When looking at our photos from Big Sur, it strikes me that taking pictures here makes you feel like a brilliant landscape photographer at the same time that it makes you feel completely inadequate trying to capture this much beauty in a simple photo.
This iconic 90 mile stretch of highway along California’s central coast is coastline by which all other coastline should be judged. There are beaches, sheer cliffs, waterfalls, craggy rock formations, as well as seals and a variety of birds. The manner in which these elements are combined is breathtaking.
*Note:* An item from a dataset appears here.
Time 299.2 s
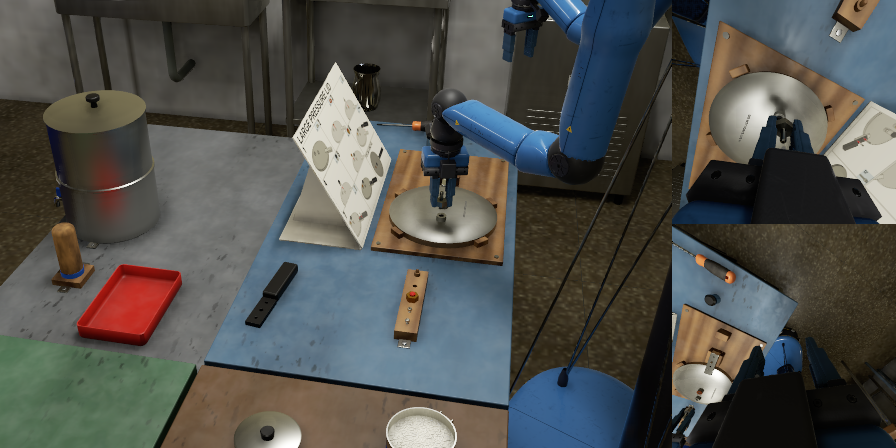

Our first stop was a beach just south of the beginning of Big Sur near Point Piedras Blancas Lighthouse where elephant seals congregate. This is a rookery to which the seals return for pupping and molting, as they are at this time of year. Their visit here requires them to fast, no food or water during their month long stay.
McWay Falls is an 80 foot tall “tidefall” located within Julia Pfeiffer Burns State Park. (Notice the waterfall just to the left of center in this photo.) Originally, it fell directly into the ocean but landslides in the mid-1980’s caused an inaccessible beach to form.
In the late 1800’s, John Partington set up a business to harvest the bark of tanbark oaks. He used this cove to load his product onto ships for transport. You have to walk through a 60 foot tunnel in order to reach the cove. The trail down is a 280 elevation drop from the Big Sur highway.
Prior to the building of this bridge, traversing this section of the coastline required a trip inland of about 30 miles and was virtually impossible to make during the winter. The bridge was completed in 1932 and at a height of 280 feet is one of the tallest single span bridges in the world. This bridge, more than anything else is an icon for Big Sur.